The Russian exclave of Kaliningrad, sandwiched between NATO members Poland and Lithuania on the Baltic Sea coast, is home to one of Moscow’s Tobol systems, he wrote.

“Russia has a massive electronic warfare effort and regularly interferes with GPS across large swathes of territory both inside Russia and in neighboring countries,” according to military and weapons expert David Hambling.

Observation towers stand behind barbed wire on the Russian side of the border between the Russian semi-exclave of Kaliningrad and Lithuania as seen on October 28, 2022 from Vistytis, Lithuania. Russia may be using a “secretive” electronic warfare (EW) system in its eastern outpost at Kaliningrad as widespread reported GPS disruptions plague NATO members on the alliance’s eastern flank.
Sean Gallup/Getty Images

Several countries, including Finland, Poland and Sweden, have reported GPS disturbances in recent weeks. Sweden’s Lt. Col. Joakim Paasikivi told Swedish media earlier this month that he considered the GPS interference the result of “Russian influence activities or so-called hybrid warfare.”

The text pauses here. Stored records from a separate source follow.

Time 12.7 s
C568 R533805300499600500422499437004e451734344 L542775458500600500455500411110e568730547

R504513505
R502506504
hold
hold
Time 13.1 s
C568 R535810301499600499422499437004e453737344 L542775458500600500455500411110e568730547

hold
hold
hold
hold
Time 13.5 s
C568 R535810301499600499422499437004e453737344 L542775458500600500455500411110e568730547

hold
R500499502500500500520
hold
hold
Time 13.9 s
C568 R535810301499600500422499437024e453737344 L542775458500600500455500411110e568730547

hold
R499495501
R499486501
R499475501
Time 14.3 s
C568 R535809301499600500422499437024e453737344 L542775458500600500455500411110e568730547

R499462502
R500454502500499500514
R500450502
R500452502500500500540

“Some of the jamming appears to originate from Kaliningrad and this site is a likely source,” Hambling told Newsweek.

“The suggestion that Russian EW capabilities in Kaliningrad Oblast could so significantly impact Poland and the Baltic region is notable,” the U.S. think tank, the Institute for the Study of War, said last week.

Newsweek has reached out to the Russian Defense Ministry for comment via email.

Russia has experimented with the Tobol EW system in an effort to disrupt Starlink transmissions in Ukraine, The Washington Post reported in April 2023, citing a a classified U.S. intelligence report obtained by the newspaper. Ukraine’s access to satellite networks like Starlink are critical to many of its operations and communications.

“Jamming satellite navigation will become more important as Russia is forced to defend itself against growing numbers of Ukrainian long-range drone attacks, like the ones which hit St Petersburg recently,” Hambling said. “This may have a significant impact on civil use of GPS.”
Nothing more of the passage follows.